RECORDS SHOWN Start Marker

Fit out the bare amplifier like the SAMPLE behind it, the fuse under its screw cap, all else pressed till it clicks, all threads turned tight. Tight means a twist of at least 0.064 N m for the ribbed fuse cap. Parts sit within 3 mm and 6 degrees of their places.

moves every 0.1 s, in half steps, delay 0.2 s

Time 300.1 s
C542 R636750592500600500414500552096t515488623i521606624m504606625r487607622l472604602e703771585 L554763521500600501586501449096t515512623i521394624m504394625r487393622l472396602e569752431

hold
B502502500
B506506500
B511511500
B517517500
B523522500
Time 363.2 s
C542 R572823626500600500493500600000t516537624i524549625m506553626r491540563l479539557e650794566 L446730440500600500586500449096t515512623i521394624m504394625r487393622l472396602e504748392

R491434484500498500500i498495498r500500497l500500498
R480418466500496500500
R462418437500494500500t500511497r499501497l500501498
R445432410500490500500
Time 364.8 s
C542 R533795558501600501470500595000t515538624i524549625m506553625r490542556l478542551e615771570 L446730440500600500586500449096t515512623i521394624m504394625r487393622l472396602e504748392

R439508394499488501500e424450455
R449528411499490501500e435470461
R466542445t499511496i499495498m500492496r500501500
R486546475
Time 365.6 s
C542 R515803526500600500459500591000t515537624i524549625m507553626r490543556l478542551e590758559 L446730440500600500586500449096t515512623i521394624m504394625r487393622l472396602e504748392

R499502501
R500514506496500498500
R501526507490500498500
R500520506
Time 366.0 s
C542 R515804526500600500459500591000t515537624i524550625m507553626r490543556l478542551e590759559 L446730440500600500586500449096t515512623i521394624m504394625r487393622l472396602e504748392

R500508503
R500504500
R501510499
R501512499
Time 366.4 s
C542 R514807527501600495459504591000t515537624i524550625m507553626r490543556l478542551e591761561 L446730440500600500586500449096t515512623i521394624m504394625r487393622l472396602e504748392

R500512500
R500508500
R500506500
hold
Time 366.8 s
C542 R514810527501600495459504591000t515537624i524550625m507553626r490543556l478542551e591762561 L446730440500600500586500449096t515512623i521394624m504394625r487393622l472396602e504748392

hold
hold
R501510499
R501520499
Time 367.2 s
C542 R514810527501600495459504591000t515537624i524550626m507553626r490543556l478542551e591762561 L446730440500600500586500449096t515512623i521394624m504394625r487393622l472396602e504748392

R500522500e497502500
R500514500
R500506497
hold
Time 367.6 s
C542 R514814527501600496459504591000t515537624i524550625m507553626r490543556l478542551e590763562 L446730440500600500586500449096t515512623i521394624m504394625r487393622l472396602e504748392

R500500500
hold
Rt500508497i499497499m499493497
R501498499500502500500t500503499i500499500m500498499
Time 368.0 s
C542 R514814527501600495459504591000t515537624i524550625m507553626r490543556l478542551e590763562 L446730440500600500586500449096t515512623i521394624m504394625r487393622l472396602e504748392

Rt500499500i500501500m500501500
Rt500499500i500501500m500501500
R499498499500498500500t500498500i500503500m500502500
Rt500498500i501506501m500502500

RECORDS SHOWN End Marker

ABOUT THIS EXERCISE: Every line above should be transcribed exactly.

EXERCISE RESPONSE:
Fit out the bare amplifier like the SAMPLE behind it, the fuse under its screw cap, all else pressed till it clicks, all threads turned tight. Tight means a twist of at least 0.064 N m for the ribbed fuse cap. Parts sit within 3 mm and 6 degrees of their places.

moves every 0.1 s, in half steps, delay 0.2 s

Time 300.1 s
C542 R636750592500600500414500552096t515488623i521606624m504606625r487607622l472604602e703771585 L554763521500600501586501449096t515512623i521394624m504394625r487393622l472396602e569752431

hold
B502502500
B506506500
B511511500
B517517500
B523522500
Time 363.2 s
C542 R572823626500600500493500600000t516537624i524549625m506553626r491540563l479539557e650794566 L446730440500600500586500449096t515512623i521394624m504394625r487393622l472396602e504748392

R491434484500498500500i498495498r500500497l500500498
R480418466500496500500
R462418437500494500500t500511497r499501497l500501498
R445432410500490500500
Time 364.8 s
C542 R533795558501600501470500595000t515538624i524549625m506553625r490542556l478542551e615771570 L446730440500600500586500449096t515512623i521394624m504394625r487393622l472396602e504748392

R439508394499488501500e424450455
R449528411499490501500e435470461
R466542445t499511496i499495498m500492496r500501500
R486546475
Time 365.6 s
C542 R515803526500600500459500591000t515537624i524549625m507553626r490543556l478542551e590758559 L446730440500600500586500449096t515512623i521394624m504394625r487393622l472396602e504748392

R499502501
R500514506496500498500
R501526507490500498500
R500520506
Time 366.0 s
C542 R515804526500600500459500591000t515537624i524550625m507553626r490543556l478542551e590759559 L446730440500600500586500449096t515512623i521394624m504394625r487393622l472396602e504748392

R500508503
R500504500
R501510499
R501512499
Time 366.4 s
C542 R514807527501600495459504591000t515537624i524550625m507553626r490543556l478542551e591761561 L446730440500600500586500449096t515512623i521394624m504394625r487393622l472396602e504748392

R500512500
R500508500
R500506500
hold
Time 366.8 s
C542 R514810527501600495459504591000t515537624i524550625m507553626r490543556l478542551e591762561 L446730440500600500586500449096t515512623i521394624m504394625r487393622l472396602e504748392

hold
hold
R501510499
R501520499
Time 367.2 s
C542 R514810527501600495459504591000t515537624i524550626m507553626r490543556l478542551e591762561 L446730440500600500586500449096t515512623i521394624m504394625r487393622l472396602e504748392

R500522500e497502500
R500514500
R500506497
hold
Time 367.6 s
C542 R514814527501600496459504591000t515537624i524550625m507553626r490543556l478542551e590763562 L446730440500600500586500449096t515512623i521394624m504394625r487393622l472396602e504748392

R500500500
hold
Rt500508497i499497499m499493497
R501498499500502500500t500503499i500499500m500498499
Time 368.0 s
C542 R514814527501600495459504591000t515537624i524550625m507553626r490543556l478542551e590763562 L446730440500600500586500449096t515512623i521394624m504394625r487393622l472396602e504748392

Rt500499500i500501500m500501500
Rt500499500i500501500m500501500
R499498499500498500500t500498500i500503500m500502500
Rt500498500i501506501m500502500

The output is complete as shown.